One-way analysis of variance and Kruskal–Wallis tests were used to compare mean scores between POIs. Significance was set to P < .05. Analysis was performed using Excel version 16.75.2 (Microsoft).
Results
Three sets of instructions for each of the four procedures resulted in a total of twelve POIs (n = 12). When comparing across all modalities, understandability scores ranged 54.6%–93.9%, actionability scores ranged 33.3%–93.3%, and procedure-specific scores ranged 50%–91.7% (
Table 1). ChatGPT understandability scores ranged 82%–88%, actionability scores ranged 60%–80%, and procedure-specific items ranged 50%–75%.
Actionability scores were highest in ChatGPT (70%), intermediate in EMR template (68.3%), and lowest in Google search (56.7%) (
P = .04) (
Table 2). Electronic medical record templates trended toward the highest understandability (87.1%) compared with ChatGPT (83.3%) and Google search (66.7%) though this did not reach significance (
P = .21). Procedure-specific item scores were highest in Google search (83.3%) above EMR template (66.7%) and ChatGPT (64.6%) (
P = .02).
Discussion
Facial trauma patients, especially vulnerable subsets such as the undomiciled, urban poor, and elderly, tend to havea higher rate of complications associated with inadequate socioeconomic support, complex medical needs, and limited post-operative rates of compliance.[
6] A high rate of leaving against medical advice in the trauma population can further complicate sound post-operative care and follow-up.[
7] Therefore, informative and individualized post-operative care instructions are particularly critical in the facial trauma population to optimize outcomes.

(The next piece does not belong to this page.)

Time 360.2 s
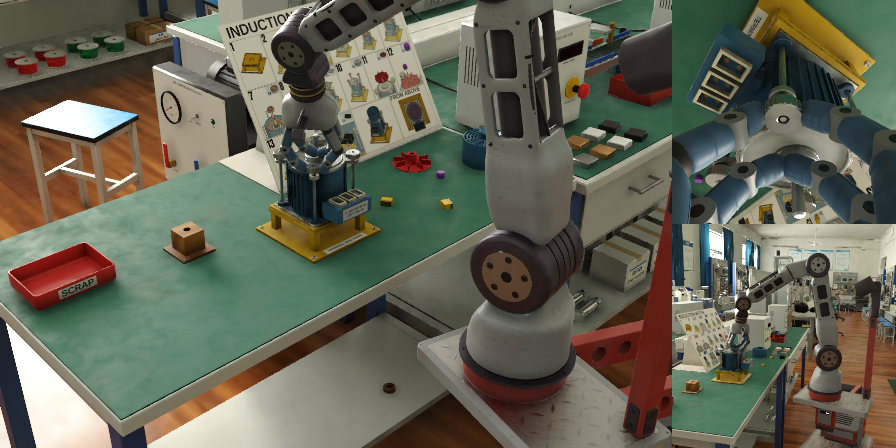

There is a paucity of literature surrounding effective provision of high-quality post-operative instructions for facial trauma patients. This pilot aimed to understand the potential benefits in composition of post-operative instructions for common facial trauma procedures using a large language model as compared to EMR templates or Google search–based POIs. Prior work attempted the same in pediatric otolaryngology procedures and found that despite scoring modestly on PEMAT-P, ChatGPT held promise for patients and clinicians given its high customizability.[
3] In contrast, in the present study, ChatGPT demonstrated excellent actionability and high understandability PEMAT-P scores, but the ChatGPT-generated POIs were found lacking in procedure-specific details. As ChatGPT prompts can be easily altered to include certain details, this presents an easily circumventable issue. Further, the ability to tailor reading level allows for greater flexibility in providing patient-specific POIs. At the very least, ChatGPT offers a ready opportunity to improve the quality, readability, and actionability of institutional, search engine, or EMR templates.
ChatGPT is a powerful tool yet has notable limitations including the ability to generate realistic-sounding but false answers, lack of up-to-date knowledge base, lack of sourcing of its answers, and inevitable ethical implications. This pilot study was limited by small sample size, single-institution setting, and a small panel of reviewers. Future work will broaden the spectrum of facial trauma procedures, provide greater detail to ChatGPT prompts, and use an updated version of the large language model.
Conclusions
ChatGPT has great potential to be a useful adjunct in generating post-operative instructions for patients undergoing facial trauma procedures. Detailed and patient-specific prompts are necessary to output tailored instructions that are accurate, understandable, and actionable.